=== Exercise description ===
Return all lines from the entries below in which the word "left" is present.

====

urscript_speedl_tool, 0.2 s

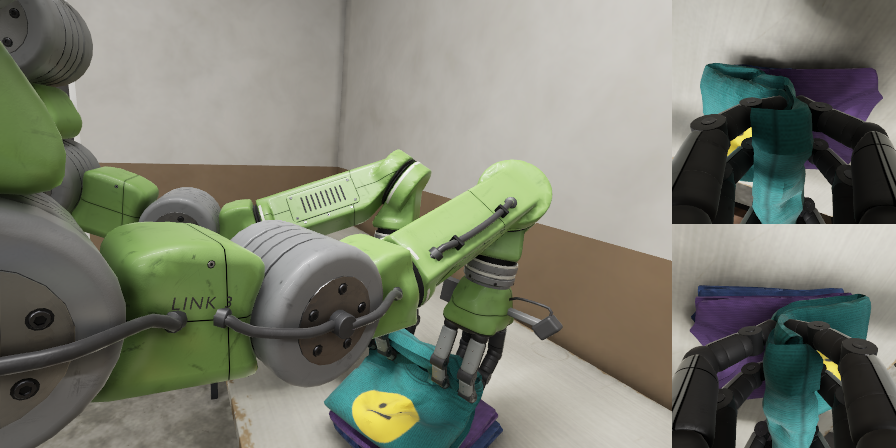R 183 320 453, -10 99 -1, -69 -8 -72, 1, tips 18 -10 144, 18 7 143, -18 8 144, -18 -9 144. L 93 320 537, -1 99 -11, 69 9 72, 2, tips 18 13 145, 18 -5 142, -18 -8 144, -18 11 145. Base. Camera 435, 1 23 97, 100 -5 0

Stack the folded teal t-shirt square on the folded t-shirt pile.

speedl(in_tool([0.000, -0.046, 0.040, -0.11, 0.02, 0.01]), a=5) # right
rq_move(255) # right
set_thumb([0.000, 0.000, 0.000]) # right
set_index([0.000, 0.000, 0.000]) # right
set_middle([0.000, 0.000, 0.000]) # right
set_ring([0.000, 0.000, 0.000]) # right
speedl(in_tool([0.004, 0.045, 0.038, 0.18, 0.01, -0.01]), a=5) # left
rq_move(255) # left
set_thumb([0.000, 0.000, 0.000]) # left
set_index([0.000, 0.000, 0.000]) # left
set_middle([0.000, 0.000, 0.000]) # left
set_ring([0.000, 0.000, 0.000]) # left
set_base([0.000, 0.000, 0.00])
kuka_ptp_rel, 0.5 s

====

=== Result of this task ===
speedl(in_tool([0.004, 0.045, 0.038, 0.18, 0.01, -0.01]), a=5) # left
rq_move(255) # left
set_thumb([0.000, 0.000, 0.000]) # left
set_index([0.000, 0.000, 0.000]) # left
set_middle([0.000, 0.000, 0.000]) # left
set_ring([0.000, 0.000, 0.000]) # left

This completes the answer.